MiniMe Internals: Memory Management

Goals
Pages as Heaps
Garbage Collection
- Mark Phase
- Sweep Phase

Goals

Persistent Objects

The starting goal is built-in support for persistent objects.

My theory here is that persistent objects tend to want to form into relatively small (<10Kbytes) clumps; where the the number of links between objects within each clump is high, and the number of links between objects in different clumps is low. Thus, while it would be difficult to read individual objects into memory and maintain all of the links between objects; it would make sense to read clumps of objects as a unit into memory together -- with the links between them already established.

The objects within each clump are going to be of many different kinds (i.e., different classes or implementations). Thus, each clump sounds like it wants to be its own little heap. Objects of any kind may be allocated and intermixed in the heap and linked together. Direct links are only supported to other objects within the same heap. Some kind of "symbolic link" would be used to link to objects in a different heap.

Function Activation Records in Heap; not Stacked

In the "good old days", programs ran in batch mode. This meant that they were started with all of their input already in place and when they had processed all of this input, the program exited. It was during these days that the idea of using a stack for function activation records (FAR) was developed. And it worked well in that environment.

Then programs changed from being able to process all of their input, start to finish, in one execution to having to deal with their input arriving as asynchronous events. This holds true both for GUI programs and for server programs in the newer client-server programming model.

Unfortunately, we are still stuck with programming languages that are based on a stack. This makes it difficult (and unnatural) to program event-based or interrupt-based programs and makes current programming very difficult and error prone.

The memory arrangement that seems to make sense for today's programming is to allocate FARs in a heap.
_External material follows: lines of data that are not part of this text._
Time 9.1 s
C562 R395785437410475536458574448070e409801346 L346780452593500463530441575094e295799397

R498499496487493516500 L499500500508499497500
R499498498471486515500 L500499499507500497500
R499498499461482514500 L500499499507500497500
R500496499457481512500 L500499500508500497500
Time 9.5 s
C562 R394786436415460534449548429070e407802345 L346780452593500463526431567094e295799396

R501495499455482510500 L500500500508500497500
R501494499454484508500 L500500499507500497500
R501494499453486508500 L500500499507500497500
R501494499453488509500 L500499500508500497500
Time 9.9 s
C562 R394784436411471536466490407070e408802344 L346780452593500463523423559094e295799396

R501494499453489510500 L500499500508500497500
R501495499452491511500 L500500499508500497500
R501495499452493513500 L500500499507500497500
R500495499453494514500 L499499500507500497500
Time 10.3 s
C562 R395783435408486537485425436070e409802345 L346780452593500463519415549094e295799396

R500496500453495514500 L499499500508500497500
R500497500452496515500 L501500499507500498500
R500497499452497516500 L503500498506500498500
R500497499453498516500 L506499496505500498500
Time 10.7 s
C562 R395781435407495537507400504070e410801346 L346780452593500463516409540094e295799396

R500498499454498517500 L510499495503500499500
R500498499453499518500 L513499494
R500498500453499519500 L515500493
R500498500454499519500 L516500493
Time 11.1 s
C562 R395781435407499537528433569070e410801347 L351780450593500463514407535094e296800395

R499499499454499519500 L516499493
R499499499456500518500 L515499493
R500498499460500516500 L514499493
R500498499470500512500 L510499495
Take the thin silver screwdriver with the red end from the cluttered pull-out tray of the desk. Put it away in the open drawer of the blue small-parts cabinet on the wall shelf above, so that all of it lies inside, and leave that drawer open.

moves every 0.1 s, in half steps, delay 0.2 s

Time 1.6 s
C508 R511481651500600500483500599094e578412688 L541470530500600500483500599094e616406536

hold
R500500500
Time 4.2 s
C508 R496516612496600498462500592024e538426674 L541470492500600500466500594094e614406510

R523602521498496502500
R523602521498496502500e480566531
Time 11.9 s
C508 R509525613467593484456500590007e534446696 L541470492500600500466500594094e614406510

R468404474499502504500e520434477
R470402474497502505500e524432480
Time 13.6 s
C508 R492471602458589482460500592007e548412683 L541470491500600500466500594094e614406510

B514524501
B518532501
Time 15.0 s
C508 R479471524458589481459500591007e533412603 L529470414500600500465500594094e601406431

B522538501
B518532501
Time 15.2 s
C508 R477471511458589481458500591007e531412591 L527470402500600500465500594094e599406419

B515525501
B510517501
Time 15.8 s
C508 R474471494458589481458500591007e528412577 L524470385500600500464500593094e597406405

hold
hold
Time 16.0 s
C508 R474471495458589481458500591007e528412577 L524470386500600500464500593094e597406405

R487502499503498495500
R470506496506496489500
This removes the rigid fifo execution order imposed by a stack.

Considering this further, we'd want to be able to allocate all of the temporary objects required by a function in its FAR. So each FAR becomes its own little heap too. When the function terminates, the entire FAR could be reclaimed as one unit. This stands as an alternative to the ephemeral garbage collection schemes that focus on reclaiming short-lived objects quickly. And I wonder if this scheme might be somewhat more efficient since temporary objects for functions that last a longer time would still collected en-masse when the function finally terminates.

Bringing it all Together

So what we want is:

to be able to read persistent clumps of objects (already in their own little heap) into memory, i.e., into some broader "big heap"
to be able to allocate and reclaim little FAR heaps within this "big heap"
to be able to still support a "global heap" for objects whose lifetimes are neither persistent nor tied to any particular FAR.

What we must provide, somehow, to the underlying system in order to get this is a specification, at each object creation, of the "little heap" (persistent, global, or FAR) that the new object should be placed in. How this might be done (how much can be determined automatically by the compiler and what extra declarations would be required) is the main focus of this research project.

Pages as Heaps

Physical Pages

So we've seen the need for "little heaps" and for a "big heap" to hold the little heaps. We'll do this by breaking the little heaps into an integral number of fixed-sized physical pages. These physical pages can then be easily and efficiently managed within the "big heap" since they are all the same size. Matching this physical page size to the page size for Intel x86 processors gives us a physical page size of 4K bytes.

Not only are fixed-sized physical pages nice for managing RAM memory, but they are also nice for managing disk memory. In fact, current file systems already use various schemes of allocating integral numbers of fixed sized disk pages to files.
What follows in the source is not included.